By Aby Jose Koilparambil and Carolyn Cohn

(Reuters) - Jupiter Fund Management's incoming chief Matthew Beesley pledged on Tuesday to maintain its focus on overseas growth even as it grapples with outflows and challenging markets, after his predecessor announced his departure earlier in the day.

The British fund manager said on Tuesday Andrew Formica would leave after just over three years as chief executive and be replaced by investment chief Beesley.

Jupiter said Formica, 51, would step down at the start of October and relocate back to Australia, though he will remain with the group until the end of June 2023. Beesley will be appointed to Jupiter's board and promoted to deputy CEO with immediate effect.

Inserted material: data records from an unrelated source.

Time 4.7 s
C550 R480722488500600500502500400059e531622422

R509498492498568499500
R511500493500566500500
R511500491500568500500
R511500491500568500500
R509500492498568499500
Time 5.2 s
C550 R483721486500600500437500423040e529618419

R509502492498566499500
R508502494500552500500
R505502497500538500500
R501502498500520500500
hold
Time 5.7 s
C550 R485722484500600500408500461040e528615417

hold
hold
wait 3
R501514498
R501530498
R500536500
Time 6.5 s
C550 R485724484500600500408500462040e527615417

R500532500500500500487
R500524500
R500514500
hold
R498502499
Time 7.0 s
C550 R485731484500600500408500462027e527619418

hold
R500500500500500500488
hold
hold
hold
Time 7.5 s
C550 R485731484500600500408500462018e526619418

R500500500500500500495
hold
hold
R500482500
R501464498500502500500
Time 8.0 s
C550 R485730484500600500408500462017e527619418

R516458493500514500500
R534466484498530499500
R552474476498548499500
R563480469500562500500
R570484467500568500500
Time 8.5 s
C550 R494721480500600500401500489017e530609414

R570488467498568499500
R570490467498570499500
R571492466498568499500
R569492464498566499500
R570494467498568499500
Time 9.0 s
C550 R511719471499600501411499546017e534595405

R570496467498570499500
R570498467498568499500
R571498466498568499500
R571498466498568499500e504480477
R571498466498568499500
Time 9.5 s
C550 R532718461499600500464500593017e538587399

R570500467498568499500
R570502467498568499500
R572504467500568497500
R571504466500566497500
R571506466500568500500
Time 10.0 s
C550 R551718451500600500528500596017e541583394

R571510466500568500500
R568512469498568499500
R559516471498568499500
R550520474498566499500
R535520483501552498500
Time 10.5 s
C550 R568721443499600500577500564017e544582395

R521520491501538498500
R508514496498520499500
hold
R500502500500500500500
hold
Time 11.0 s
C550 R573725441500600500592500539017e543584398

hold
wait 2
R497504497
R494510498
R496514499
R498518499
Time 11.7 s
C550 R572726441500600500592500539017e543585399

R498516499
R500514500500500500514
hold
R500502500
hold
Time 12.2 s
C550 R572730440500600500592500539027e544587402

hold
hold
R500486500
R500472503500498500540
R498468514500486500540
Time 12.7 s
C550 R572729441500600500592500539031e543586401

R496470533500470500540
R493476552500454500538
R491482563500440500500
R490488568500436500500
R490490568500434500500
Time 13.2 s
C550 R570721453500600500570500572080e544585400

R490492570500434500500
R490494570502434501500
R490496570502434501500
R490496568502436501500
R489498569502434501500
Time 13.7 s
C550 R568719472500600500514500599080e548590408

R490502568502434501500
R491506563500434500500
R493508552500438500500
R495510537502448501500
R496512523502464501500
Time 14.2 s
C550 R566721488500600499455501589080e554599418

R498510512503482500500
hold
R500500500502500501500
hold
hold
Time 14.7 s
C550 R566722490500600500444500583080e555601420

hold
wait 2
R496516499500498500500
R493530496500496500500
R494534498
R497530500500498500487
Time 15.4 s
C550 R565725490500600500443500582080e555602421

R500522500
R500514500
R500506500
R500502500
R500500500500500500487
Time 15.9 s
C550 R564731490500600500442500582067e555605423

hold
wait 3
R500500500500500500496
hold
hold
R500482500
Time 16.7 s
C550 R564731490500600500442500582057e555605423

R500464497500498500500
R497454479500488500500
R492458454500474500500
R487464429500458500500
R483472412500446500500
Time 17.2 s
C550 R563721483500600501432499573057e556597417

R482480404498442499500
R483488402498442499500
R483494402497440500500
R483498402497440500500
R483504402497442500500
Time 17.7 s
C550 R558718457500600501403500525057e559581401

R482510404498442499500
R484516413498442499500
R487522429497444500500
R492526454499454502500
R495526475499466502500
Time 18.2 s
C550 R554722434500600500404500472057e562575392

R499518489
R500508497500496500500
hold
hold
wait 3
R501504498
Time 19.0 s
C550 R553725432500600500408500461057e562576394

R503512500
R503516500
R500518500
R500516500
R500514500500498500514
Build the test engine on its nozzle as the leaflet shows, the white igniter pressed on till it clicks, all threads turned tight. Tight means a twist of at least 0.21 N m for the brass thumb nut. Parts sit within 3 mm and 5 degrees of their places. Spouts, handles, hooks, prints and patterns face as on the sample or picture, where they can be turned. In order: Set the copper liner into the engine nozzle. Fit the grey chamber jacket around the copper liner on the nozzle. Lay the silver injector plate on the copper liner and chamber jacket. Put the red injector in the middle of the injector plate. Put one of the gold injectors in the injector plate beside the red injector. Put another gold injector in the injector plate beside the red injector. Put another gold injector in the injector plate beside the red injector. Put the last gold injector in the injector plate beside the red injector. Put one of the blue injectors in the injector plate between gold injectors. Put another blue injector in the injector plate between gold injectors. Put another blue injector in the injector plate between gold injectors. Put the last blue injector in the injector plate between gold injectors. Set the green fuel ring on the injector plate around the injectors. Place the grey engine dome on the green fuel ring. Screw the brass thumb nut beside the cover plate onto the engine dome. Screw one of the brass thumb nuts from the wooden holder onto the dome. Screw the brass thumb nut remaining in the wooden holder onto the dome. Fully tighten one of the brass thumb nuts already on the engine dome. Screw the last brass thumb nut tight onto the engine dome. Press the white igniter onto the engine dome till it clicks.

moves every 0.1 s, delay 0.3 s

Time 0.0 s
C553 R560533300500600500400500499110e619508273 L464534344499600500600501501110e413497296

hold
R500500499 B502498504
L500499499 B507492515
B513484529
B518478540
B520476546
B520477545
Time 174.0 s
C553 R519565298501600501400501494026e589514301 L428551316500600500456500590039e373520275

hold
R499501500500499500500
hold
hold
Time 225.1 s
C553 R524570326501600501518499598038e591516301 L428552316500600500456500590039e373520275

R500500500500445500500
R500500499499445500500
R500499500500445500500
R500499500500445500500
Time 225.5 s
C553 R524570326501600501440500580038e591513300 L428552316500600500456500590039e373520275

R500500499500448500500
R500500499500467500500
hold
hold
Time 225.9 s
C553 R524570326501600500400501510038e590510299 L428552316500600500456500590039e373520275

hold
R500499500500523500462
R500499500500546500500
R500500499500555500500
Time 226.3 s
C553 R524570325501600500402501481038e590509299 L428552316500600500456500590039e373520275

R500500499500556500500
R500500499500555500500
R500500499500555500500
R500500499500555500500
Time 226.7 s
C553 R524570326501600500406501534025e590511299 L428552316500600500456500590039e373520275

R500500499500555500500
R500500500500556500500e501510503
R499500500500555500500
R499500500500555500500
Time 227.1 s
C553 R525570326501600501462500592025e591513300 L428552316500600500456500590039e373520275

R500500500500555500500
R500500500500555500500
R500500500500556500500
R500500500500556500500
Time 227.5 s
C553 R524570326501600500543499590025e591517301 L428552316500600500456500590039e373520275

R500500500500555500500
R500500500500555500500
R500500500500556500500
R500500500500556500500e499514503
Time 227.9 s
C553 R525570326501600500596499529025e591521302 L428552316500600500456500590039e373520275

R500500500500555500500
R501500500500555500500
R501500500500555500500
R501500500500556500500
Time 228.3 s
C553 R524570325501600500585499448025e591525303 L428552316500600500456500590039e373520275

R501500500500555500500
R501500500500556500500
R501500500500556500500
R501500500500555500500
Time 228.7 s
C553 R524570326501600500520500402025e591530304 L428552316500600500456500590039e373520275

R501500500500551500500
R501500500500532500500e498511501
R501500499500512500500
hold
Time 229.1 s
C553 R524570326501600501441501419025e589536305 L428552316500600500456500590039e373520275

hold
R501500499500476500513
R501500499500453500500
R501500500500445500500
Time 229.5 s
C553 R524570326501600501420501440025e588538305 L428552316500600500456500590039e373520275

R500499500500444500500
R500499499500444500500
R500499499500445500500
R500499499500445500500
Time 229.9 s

"We are doing all the right things, and are focusing on building out our international presence outside of the UK," Beesley, who joined Jupiter in January from Artemis Investment, told Reuters.

"My job as an incoming CEO is to review the strategy as appropriate, and there might be nuances. But we do not expect a big change in strategic focus," added Beesley, who had worked under Formica for over six years at fund firm Henderson Global Investors.

The change of guard at Jupiter comes as asset managers are navigating global markets rattled by the aftermath of Russia's invasion of Ukraine.

Beesley, 46, a Briton who shares Formica's love for cricket, acknowledged the challenge of heavy outflows, with demand for British and European-focused equity products hit by concerns over growth due to the Ukraine conflict.

"Markets are challenging at the moment and are volatile. Activity creates opportunities for active managers and many of our strategies are performing well as you might expect in this environment," said Beesley.

Shares in Jupiter were trading 1% lower at 155.70 pence at 1020 GMT.

Beesley has previously served as the head of investments and head of equities at GAM Investments and as head of global equities at Henderson Global Investors.

JPMorgan analysts said in a note that Jupiter "has got a clear succession plan in place, with the new CEO possessing significant experience of the asset management industry".

Jupiter investors have seen the value of their shares fall over the past three years. The stock has slumped about 39% so far this year, after losing around 8% in 2021 and about a third of its value in 2020.